3.12. The Beta Distribution
The beta RV $\text{Beta}(\alpha,\beta)$, where $\alpha,\beta > 0$, has the following pdf \begin{align*} f_X(x) &= \begin{cases} \frac{1}{B(\alpha,\beta)} x^{\alpha-1}(1-x)^{\beta-1} & x\in[0,1]\\ 0 & x\not\in[0,1] \end{cases}, \end{align*} where \begin{align*} B(\alpha,\beta) = \frac{\Gamma(\alpha)\Gamma(\beta)}{\Gamma(\alpha+\beta)} \end{align*} is the beta function.

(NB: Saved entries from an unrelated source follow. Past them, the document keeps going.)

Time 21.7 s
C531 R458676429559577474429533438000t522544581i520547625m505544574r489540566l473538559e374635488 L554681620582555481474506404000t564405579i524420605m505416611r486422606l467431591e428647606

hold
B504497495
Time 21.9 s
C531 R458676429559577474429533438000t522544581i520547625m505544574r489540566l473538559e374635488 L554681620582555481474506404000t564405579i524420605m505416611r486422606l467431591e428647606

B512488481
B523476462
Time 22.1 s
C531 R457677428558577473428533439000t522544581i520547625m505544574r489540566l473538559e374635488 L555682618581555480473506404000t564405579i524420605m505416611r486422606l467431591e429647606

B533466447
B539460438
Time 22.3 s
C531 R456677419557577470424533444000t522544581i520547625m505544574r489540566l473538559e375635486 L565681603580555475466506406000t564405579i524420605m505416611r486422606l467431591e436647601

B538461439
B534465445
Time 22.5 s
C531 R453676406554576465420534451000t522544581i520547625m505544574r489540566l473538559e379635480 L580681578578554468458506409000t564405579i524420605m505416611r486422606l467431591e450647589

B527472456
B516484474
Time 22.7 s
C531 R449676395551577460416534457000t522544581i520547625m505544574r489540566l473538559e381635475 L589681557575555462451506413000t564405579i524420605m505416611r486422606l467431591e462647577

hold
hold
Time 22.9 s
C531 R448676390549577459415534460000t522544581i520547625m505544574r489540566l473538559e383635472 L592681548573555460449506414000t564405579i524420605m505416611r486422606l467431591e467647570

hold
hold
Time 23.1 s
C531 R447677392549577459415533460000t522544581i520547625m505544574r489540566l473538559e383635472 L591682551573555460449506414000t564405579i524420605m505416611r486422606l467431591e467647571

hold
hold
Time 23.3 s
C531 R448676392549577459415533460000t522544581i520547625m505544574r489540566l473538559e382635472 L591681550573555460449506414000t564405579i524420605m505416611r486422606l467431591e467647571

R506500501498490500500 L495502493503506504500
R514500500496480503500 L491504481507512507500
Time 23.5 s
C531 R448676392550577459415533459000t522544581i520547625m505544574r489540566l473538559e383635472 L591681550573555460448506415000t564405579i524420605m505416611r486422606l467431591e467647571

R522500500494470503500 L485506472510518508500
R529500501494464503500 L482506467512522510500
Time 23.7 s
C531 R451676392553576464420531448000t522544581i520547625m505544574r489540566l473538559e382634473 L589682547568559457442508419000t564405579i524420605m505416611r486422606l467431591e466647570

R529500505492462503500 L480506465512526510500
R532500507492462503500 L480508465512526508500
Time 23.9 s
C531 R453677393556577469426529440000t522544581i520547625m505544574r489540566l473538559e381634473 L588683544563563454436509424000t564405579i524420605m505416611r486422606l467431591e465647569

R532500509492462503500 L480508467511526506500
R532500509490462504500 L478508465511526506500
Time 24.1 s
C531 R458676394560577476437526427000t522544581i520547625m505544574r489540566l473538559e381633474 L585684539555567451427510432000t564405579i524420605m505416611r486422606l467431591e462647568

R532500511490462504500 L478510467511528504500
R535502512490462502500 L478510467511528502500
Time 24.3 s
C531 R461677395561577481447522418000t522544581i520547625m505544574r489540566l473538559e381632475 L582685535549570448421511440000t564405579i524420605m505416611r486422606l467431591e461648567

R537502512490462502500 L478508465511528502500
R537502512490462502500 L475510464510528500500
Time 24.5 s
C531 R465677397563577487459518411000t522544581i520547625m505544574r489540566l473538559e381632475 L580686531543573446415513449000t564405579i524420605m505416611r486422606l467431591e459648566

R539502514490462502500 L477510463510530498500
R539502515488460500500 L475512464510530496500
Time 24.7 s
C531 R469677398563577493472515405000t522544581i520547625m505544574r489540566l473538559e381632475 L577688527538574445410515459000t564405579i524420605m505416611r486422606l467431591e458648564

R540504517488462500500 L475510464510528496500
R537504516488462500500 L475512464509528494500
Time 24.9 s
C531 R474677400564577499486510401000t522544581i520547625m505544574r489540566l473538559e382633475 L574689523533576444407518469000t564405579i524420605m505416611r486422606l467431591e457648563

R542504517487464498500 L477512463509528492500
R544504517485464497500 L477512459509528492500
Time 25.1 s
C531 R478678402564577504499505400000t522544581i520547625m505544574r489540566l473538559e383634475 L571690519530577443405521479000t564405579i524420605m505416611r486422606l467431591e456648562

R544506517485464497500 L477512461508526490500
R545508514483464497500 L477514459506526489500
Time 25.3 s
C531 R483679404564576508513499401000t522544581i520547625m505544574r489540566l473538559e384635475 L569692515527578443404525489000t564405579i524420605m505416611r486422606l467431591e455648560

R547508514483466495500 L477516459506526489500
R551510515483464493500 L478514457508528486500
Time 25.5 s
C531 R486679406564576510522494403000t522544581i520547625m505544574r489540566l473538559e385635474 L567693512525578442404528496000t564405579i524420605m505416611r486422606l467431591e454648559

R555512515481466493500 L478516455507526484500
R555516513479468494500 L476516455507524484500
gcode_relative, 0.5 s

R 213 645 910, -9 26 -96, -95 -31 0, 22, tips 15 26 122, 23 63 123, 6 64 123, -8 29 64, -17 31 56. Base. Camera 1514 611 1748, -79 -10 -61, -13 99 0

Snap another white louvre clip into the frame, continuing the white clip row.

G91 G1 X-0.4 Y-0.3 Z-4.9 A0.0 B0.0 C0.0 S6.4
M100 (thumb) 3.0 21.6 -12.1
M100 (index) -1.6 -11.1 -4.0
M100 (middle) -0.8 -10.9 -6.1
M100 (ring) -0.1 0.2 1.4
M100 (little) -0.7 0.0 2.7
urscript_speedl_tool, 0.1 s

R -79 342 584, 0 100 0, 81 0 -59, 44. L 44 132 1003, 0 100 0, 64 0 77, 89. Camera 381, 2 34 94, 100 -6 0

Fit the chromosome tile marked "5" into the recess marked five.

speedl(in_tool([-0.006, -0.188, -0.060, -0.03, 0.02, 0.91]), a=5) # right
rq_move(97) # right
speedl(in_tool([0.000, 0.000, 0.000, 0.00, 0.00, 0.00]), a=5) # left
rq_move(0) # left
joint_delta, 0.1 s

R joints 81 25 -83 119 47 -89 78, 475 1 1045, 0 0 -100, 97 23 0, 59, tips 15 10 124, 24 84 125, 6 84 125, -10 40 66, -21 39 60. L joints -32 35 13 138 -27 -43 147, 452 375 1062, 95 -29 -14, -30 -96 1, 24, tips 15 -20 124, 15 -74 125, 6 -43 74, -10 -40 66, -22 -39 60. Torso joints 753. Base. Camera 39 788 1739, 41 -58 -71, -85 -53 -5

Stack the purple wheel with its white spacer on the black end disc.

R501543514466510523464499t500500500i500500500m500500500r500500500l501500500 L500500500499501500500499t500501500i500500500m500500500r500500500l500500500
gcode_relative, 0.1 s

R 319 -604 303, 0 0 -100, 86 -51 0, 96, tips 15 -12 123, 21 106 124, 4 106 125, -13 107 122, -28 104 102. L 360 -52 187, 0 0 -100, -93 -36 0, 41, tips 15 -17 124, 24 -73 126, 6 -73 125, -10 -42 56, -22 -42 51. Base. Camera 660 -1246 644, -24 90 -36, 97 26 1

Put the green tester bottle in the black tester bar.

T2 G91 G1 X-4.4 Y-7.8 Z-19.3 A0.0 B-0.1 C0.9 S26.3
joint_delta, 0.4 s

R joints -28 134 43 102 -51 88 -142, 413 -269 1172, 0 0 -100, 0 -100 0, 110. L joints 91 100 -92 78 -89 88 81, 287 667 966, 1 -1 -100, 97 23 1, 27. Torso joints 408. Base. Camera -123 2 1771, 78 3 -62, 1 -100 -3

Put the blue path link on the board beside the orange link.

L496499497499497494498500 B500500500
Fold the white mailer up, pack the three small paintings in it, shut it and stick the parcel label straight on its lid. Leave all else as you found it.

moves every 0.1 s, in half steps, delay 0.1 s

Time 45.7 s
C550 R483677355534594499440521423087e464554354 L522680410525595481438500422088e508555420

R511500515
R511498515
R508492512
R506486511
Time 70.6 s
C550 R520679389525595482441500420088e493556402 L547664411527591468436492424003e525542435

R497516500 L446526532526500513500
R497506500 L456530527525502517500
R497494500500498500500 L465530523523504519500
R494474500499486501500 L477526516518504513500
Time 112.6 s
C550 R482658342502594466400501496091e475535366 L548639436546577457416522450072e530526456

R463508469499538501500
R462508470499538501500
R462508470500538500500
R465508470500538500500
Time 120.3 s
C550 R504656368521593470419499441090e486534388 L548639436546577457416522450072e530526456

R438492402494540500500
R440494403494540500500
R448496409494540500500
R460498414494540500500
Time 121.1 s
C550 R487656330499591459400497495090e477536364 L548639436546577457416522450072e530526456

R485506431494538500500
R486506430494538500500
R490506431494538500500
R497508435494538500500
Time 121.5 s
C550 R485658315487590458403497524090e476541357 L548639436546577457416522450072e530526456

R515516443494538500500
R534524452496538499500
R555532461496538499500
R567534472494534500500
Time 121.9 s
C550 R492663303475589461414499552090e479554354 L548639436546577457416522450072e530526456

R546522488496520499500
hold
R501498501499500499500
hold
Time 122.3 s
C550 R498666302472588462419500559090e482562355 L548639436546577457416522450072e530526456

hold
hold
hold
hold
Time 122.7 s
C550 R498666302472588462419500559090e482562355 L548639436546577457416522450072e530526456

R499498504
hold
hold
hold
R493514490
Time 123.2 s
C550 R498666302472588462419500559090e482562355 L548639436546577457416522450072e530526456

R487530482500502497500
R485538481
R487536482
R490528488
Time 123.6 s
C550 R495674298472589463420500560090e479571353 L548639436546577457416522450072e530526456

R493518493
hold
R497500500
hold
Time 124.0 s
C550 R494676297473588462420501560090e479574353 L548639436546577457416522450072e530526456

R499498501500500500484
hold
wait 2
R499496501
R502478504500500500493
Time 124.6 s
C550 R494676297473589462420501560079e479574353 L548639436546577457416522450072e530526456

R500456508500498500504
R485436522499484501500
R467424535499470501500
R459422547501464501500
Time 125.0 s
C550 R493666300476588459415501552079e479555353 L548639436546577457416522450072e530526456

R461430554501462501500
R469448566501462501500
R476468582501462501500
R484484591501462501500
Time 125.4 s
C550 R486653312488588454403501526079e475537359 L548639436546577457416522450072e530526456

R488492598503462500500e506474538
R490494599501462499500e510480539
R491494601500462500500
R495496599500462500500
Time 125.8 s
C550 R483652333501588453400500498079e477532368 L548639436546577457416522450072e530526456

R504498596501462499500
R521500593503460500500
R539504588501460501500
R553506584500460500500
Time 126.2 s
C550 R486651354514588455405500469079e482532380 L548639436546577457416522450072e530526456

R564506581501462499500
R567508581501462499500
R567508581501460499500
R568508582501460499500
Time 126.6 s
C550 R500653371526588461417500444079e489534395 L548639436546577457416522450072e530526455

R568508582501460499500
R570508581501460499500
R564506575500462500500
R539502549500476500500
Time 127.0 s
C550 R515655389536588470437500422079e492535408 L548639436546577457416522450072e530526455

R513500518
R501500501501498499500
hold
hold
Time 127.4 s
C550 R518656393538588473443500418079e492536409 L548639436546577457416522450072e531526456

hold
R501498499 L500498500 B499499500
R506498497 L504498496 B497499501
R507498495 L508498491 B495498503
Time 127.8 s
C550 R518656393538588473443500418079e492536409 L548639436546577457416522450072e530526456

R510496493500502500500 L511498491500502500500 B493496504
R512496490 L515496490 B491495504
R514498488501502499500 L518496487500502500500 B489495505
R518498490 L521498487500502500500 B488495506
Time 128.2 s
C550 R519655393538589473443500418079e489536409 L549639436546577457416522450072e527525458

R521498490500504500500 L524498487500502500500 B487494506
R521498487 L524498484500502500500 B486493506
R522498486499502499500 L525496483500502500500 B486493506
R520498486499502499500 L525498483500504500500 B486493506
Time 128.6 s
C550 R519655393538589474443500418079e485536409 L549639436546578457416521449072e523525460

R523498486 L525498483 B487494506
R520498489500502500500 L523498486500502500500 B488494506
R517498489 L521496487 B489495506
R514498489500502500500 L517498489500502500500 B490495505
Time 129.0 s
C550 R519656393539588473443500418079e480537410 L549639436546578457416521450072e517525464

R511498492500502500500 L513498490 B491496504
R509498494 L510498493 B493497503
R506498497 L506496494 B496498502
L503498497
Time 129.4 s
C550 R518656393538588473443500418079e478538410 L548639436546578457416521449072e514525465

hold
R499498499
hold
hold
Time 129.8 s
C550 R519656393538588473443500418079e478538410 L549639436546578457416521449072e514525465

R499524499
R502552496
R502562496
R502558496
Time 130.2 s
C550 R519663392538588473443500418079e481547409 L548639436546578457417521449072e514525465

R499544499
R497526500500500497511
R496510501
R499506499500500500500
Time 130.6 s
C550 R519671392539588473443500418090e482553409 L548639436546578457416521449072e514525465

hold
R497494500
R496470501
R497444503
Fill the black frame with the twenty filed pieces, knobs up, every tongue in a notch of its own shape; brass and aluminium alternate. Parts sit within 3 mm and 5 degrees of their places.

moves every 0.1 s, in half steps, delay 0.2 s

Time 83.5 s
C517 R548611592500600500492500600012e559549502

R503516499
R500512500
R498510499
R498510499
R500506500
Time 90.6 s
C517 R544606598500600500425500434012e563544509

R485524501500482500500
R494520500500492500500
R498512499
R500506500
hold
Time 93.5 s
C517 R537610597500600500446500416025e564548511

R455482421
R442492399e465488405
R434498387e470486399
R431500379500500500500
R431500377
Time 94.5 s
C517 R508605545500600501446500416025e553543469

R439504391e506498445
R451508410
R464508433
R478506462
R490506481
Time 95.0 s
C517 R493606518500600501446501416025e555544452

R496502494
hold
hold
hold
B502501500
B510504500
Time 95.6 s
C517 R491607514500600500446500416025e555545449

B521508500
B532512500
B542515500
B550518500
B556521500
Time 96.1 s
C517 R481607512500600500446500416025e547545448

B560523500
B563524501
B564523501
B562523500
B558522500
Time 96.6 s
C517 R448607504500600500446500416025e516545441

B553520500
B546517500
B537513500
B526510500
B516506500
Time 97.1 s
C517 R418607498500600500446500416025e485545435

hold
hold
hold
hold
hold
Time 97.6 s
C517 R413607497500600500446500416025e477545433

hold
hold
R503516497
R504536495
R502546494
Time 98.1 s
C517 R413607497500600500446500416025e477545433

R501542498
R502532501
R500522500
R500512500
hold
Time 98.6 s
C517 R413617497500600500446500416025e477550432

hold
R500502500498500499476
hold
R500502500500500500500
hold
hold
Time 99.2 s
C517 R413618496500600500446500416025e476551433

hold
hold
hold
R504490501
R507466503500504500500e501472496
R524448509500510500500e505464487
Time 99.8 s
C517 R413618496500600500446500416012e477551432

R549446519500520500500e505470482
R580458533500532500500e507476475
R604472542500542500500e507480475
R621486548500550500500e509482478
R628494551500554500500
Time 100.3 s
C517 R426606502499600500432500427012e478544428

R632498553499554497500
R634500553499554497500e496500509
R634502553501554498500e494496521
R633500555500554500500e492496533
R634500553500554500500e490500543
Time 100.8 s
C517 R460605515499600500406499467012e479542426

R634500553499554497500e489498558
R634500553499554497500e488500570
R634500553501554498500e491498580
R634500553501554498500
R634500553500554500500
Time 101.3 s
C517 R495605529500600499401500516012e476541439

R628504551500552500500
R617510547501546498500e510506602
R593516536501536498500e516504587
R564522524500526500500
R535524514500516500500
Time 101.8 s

Example F.6.1 verifies that the pdf integrates to 1 and can be used to compute the expectation and other moments \begin{align*} \E(X^k) &= \frac{1}{B(\alpha,\beta)} \int_0^{\infty} x^{\alpha+k-1}(1-x)^{\beta-1}\,dx = \frac{B(\alpha+k,\beta)}{B(\alpha,\beta)}\\ \E(X) &= \frac{B(\alpha+1,\beta)}{B(\alpha,\beta)} = \frac{\alpha}{\alpha+\beta}. \end{align*}
If $\alpha=\beta=1$ the beta distribution reduces to the uniform distribution over $[0,1]$. For other values of $\alpha,\beta$, however, we get a different behavior. When $\alpha < 1,\beta < 1$ the pdf has a U-shape over $[0,1]$. When $\alpha < 1$ and $\beta\geq 1$ the pdf is strictly decreasing. When $\alpha\geq 1$ and $\beta < 1$ the pdf is strictly increasing. Finally, when $\alpha>1$ and $\beta>1$ the pdf is unimodal, with a local maximum in $(0,1)$. If $\alpha=\beta$ the pdf is symmetric around 1/2 and if $\alpha\neq \beta$ the pdf is asymmetric around 1/2. The R code below graphs pdf functions of the beta distribution.
x = seq(0, 1, length = 100) y1 = dbeta(x, 1/2, 1/2) y2 = dbeta(x, 1/2, 1) y3 = dbeta(x, 1/2, 2) y4 = dbeta(x, 1, 1/2) y5 = dbeta(x, 1, 1) y6 = dbeta(x, 1, 2) y7 = dbeta(x, 2, 1/2) y8 = dbeta(x, 2, 1) y9 = dbeta(x, 2, 2) D = data.frame(probability = c(y1, y2, y3, y4, y5, y6, y7, y8, y9)) D$x = x D$alpha[1:300] = "$\\alpha=1/2$" D$alpha[301:600] = "$\\alpha=1$" D$alpha[601:900] = "$\\alpha=2$" D$beta[1:100] = "$\\beta=1/2$" D$beta[101:200] = "$\\beta=1$" D$beta[201:300] = "$\\beta=2$" D$beta[301:400] = "$\\beta=1/2$" D$beta[401:500] = "$\\beta=1$" D$beta[501:600] = "$\\beta=2$" D$beta[601:700] = "$\\beta=1/2$" D$beta[701:800] = "$\\beta=1$" D$beta[801:900] = "$\\beta=2$" qplot(x, probability, main = "Beta pdf functions", data = D, geom = "area", facets = alpha ~ beta, xlab = "$x$", ylab = "$f_X(x)$", ) + scale_y_continuous(limits = c(0, 4))